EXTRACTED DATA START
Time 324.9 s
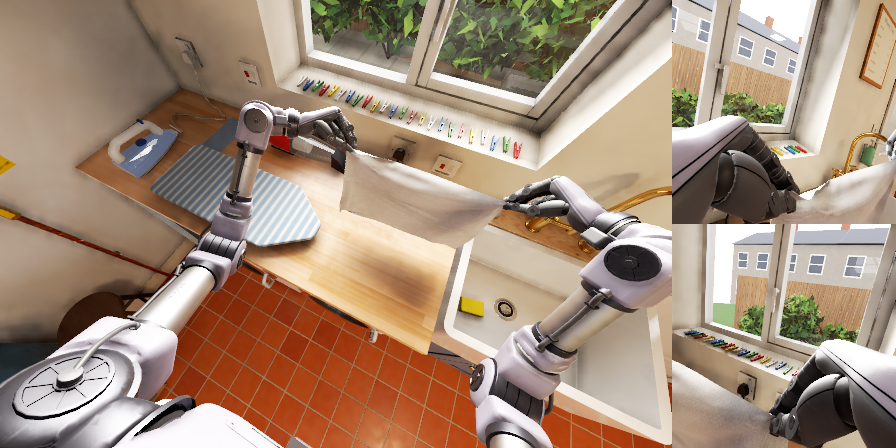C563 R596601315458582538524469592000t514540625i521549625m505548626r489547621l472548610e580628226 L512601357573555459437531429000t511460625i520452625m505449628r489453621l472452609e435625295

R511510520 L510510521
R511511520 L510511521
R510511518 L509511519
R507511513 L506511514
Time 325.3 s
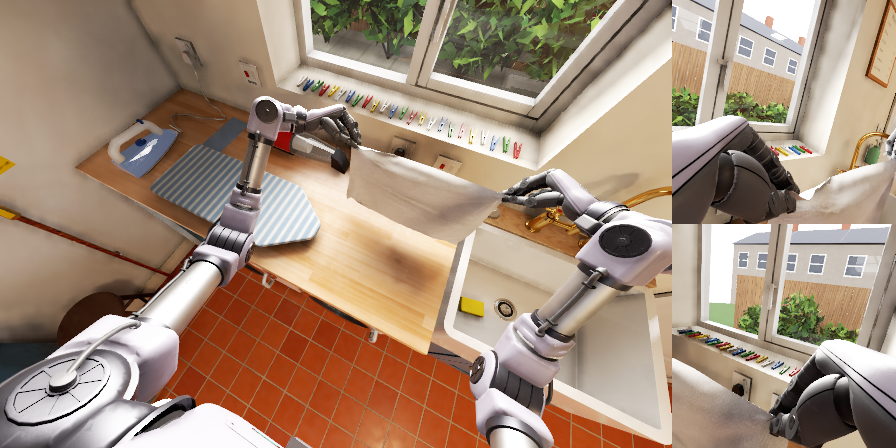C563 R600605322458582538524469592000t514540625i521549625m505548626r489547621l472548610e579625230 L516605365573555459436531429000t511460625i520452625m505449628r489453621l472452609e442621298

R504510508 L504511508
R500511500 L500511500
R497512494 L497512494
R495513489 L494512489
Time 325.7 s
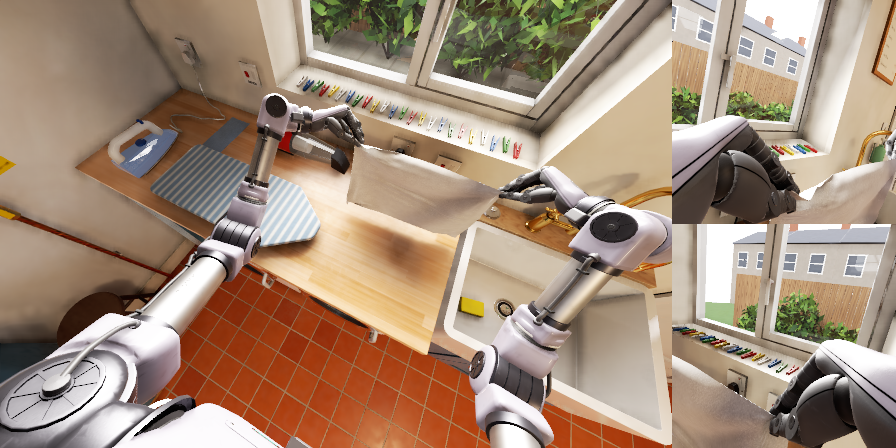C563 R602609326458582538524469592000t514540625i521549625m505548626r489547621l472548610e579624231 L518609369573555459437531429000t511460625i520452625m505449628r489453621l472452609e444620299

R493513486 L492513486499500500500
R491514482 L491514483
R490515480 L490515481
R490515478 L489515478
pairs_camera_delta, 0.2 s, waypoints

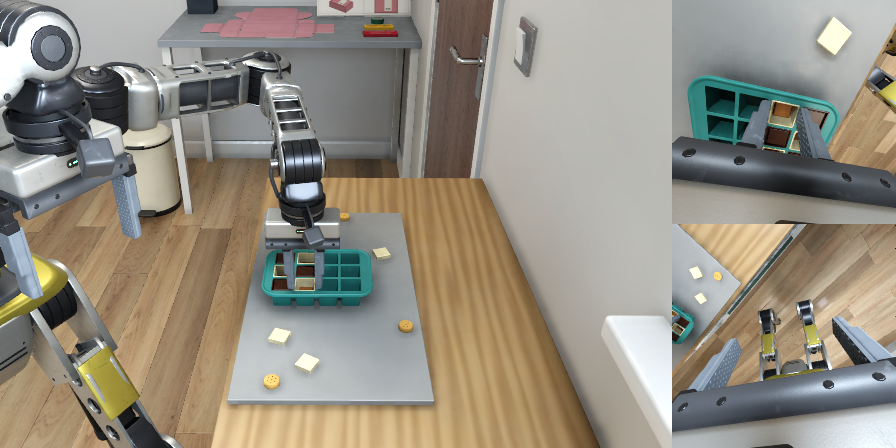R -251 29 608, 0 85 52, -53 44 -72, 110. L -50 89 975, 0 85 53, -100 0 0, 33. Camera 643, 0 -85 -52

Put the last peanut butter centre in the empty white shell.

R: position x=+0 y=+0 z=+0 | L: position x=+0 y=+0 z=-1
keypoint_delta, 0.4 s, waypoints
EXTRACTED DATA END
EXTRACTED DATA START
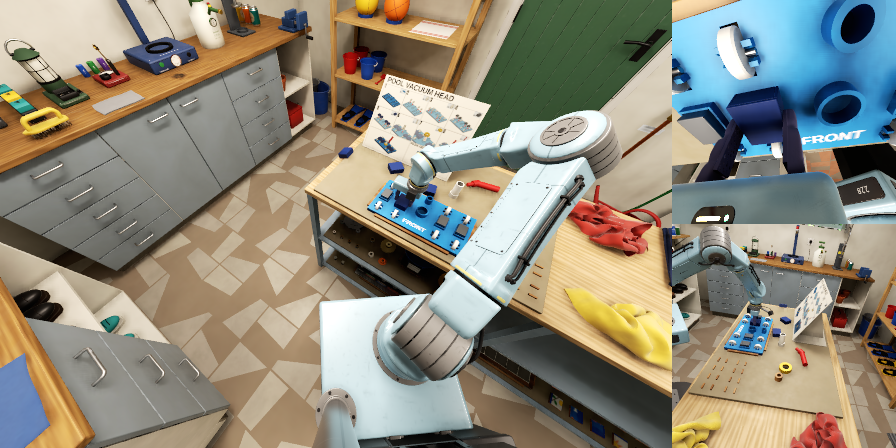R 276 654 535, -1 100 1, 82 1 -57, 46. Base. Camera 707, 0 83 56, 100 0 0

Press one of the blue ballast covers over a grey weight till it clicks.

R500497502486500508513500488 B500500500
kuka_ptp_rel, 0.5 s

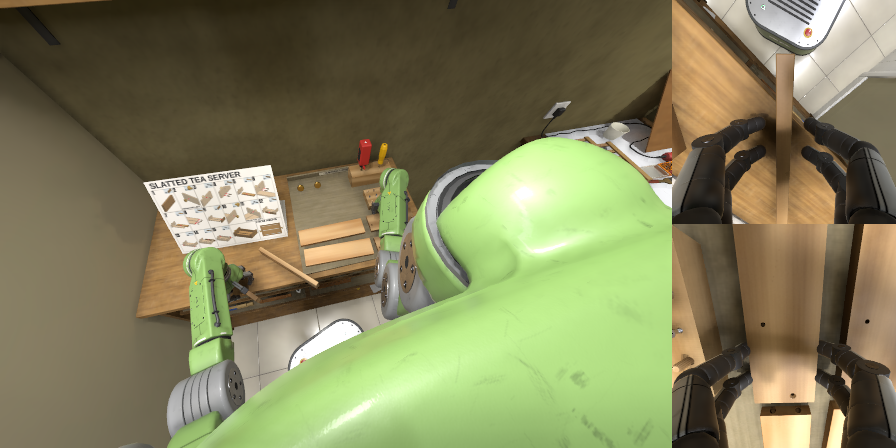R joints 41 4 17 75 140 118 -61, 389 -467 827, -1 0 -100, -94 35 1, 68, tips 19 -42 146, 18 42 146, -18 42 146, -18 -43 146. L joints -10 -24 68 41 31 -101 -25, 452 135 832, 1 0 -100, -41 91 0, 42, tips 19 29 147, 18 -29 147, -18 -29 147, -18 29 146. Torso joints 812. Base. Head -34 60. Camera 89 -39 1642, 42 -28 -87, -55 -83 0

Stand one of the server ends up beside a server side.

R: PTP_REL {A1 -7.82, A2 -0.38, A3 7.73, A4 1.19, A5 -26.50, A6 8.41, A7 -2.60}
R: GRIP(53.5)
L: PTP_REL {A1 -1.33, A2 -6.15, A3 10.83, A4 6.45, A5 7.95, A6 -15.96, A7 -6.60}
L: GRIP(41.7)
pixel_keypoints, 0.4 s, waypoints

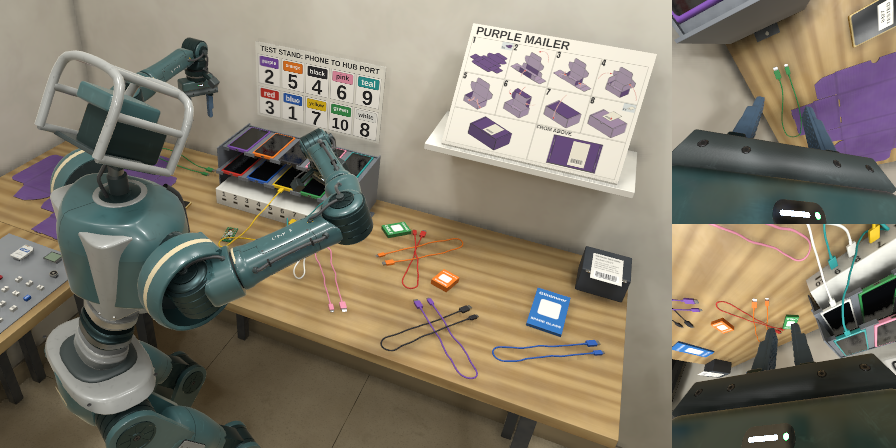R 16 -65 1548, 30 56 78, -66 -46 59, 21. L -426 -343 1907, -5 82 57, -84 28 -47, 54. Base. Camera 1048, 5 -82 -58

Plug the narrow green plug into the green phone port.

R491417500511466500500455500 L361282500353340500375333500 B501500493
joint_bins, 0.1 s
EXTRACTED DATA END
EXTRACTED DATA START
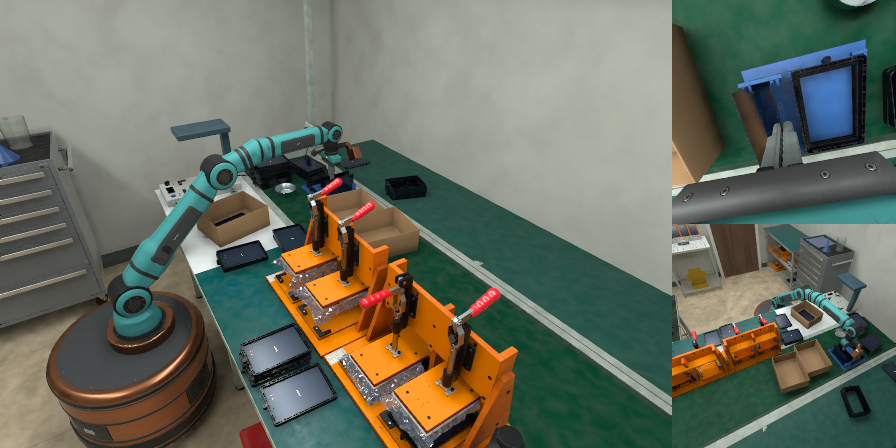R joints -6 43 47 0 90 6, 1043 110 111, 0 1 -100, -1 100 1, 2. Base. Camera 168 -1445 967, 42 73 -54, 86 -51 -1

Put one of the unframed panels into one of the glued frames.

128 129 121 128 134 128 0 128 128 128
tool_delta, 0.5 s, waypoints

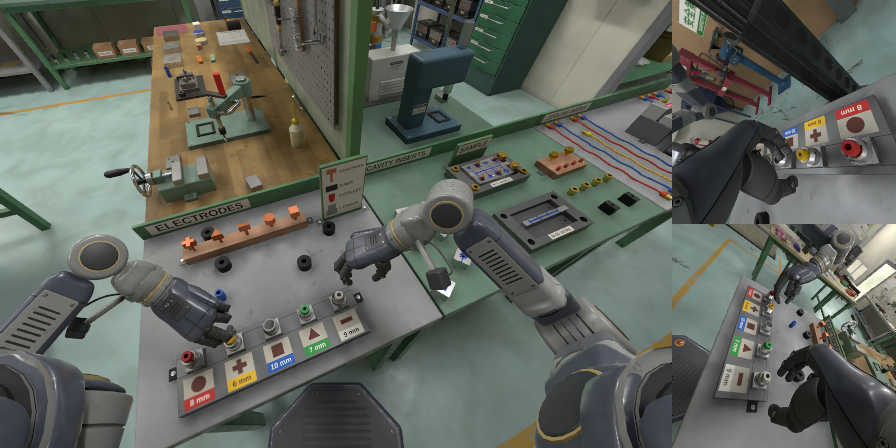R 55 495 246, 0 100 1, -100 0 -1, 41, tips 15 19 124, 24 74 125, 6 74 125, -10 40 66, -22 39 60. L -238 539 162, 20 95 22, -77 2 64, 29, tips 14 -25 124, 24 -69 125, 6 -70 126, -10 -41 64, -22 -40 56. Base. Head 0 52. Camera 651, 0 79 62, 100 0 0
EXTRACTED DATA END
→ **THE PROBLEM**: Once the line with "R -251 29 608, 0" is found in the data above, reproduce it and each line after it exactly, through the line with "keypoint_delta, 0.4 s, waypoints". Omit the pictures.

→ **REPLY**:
R -251 29 608, 0 85 52, -53 44 -72, 110. L -50 89 975, 0 85 53, -100 0 0, 33. Camera 643, 0 -85 -52

Put the last peanut butter centre in the empty white shell.

R: position x=+0 y=+0 z=+0 | L: position x=+0 y=+0 z=-1
keypoint_delta, 0.4 s, waypoints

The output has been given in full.